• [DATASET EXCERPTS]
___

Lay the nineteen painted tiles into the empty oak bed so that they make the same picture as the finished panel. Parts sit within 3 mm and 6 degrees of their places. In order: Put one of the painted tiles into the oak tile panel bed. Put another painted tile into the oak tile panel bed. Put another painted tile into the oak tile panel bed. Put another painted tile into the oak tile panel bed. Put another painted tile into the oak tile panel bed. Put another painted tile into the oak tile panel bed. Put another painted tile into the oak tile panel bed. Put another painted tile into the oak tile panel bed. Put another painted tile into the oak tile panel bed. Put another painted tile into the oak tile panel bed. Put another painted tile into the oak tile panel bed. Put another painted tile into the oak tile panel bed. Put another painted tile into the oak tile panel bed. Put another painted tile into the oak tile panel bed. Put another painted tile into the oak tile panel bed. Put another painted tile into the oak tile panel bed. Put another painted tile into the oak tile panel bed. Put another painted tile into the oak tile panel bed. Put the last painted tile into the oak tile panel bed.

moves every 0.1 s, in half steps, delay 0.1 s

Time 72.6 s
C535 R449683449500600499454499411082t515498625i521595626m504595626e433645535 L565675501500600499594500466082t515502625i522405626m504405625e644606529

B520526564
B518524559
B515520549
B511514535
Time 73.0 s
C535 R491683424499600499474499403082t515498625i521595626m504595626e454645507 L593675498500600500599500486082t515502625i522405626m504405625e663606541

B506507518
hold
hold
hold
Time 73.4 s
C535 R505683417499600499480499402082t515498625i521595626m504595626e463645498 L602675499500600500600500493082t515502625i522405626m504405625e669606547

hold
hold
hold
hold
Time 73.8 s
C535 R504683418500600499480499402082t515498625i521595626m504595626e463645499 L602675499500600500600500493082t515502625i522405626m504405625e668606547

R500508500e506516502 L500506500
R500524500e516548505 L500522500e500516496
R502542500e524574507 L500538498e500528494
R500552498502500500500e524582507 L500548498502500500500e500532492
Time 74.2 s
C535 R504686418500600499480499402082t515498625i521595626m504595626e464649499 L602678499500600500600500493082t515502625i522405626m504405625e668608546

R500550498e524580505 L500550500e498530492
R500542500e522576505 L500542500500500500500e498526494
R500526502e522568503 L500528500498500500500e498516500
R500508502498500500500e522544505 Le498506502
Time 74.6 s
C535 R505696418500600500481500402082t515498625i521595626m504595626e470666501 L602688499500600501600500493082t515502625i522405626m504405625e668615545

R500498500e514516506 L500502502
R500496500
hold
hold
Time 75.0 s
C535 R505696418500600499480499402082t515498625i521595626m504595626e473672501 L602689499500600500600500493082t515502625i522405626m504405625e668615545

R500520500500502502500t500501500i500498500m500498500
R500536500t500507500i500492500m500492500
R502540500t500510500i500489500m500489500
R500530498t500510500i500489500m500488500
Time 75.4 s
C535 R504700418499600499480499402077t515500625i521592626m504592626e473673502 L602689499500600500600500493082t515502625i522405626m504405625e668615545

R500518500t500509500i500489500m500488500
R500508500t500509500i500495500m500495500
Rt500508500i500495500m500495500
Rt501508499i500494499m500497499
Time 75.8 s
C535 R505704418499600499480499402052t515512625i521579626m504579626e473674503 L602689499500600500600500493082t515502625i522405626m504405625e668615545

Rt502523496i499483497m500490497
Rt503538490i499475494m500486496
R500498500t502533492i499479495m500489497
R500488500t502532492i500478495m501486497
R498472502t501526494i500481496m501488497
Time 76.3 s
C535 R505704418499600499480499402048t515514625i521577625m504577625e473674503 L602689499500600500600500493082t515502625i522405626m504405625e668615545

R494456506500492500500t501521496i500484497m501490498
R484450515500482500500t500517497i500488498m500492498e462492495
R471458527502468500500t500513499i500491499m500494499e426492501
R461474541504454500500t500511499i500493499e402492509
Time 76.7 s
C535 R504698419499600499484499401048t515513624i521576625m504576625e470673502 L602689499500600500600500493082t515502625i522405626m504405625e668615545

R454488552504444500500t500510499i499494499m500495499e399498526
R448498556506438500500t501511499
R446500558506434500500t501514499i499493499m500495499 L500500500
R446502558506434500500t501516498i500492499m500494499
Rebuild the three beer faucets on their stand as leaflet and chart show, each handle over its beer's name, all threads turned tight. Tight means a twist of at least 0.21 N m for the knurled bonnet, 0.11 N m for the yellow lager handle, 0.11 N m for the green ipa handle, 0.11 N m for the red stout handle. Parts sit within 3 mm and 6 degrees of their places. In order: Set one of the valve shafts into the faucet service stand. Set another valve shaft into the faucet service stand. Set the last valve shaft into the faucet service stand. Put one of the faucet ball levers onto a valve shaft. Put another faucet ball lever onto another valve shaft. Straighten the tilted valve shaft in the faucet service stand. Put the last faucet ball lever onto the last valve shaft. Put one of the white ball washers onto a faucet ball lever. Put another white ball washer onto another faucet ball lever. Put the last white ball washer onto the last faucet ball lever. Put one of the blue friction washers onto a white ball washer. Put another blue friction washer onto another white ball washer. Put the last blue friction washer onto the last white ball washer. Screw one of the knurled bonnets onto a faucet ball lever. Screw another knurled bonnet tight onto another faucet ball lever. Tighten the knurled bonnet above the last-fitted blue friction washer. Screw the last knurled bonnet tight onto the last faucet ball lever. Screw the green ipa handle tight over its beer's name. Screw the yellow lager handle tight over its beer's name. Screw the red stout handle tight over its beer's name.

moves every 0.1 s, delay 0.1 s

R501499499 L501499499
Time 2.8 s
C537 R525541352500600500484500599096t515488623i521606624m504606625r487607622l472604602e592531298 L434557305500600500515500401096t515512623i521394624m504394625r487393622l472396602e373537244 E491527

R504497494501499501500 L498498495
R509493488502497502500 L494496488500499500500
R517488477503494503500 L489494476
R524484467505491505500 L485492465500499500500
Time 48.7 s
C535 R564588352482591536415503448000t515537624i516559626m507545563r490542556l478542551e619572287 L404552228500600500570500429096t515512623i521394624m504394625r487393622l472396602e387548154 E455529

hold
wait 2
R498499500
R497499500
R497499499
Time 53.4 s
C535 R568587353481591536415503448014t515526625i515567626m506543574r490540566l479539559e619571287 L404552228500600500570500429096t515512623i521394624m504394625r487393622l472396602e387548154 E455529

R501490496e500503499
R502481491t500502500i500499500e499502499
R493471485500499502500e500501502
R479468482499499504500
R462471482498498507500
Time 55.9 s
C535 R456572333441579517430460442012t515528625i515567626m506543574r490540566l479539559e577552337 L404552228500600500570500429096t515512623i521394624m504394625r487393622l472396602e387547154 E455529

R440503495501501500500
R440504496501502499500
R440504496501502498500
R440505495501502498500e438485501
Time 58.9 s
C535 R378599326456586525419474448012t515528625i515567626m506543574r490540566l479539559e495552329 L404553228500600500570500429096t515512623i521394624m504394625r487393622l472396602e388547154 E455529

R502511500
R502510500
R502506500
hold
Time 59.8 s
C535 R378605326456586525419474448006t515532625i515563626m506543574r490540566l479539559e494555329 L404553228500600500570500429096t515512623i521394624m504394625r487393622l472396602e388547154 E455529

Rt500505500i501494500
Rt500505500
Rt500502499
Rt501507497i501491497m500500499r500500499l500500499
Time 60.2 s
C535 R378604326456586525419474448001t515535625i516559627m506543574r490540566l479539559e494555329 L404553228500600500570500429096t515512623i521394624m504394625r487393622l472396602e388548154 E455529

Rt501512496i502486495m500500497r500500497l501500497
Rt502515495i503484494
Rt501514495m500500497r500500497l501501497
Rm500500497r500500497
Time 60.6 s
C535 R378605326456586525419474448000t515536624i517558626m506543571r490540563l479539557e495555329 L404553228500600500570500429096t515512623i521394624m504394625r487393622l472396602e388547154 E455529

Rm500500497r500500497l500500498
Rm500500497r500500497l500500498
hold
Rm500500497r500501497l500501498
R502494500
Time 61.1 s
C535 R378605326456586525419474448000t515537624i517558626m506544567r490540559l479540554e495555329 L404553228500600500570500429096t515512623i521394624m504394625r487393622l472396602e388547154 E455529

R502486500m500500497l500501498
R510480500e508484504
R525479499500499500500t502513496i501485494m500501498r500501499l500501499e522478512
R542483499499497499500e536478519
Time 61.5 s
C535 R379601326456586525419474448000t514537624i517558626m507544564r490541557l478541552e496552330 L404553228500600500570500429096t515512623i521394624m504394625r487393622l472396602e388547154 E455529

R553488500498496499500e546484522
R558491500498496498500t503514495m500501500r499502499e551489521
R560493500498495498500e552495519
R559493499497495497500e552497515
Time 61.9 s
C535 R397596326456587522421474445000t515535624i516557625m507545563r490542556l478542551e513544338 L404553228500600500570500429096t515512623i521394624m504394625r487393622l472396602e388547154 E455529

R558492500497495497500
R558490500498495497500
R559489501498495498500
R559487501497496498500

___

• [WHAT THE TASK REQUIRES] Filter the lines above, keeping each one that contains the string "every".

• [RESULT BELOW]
moves every 0.1 s, in half steps, delay 0.1 s
moves every 0.1 s, delay 0.1 s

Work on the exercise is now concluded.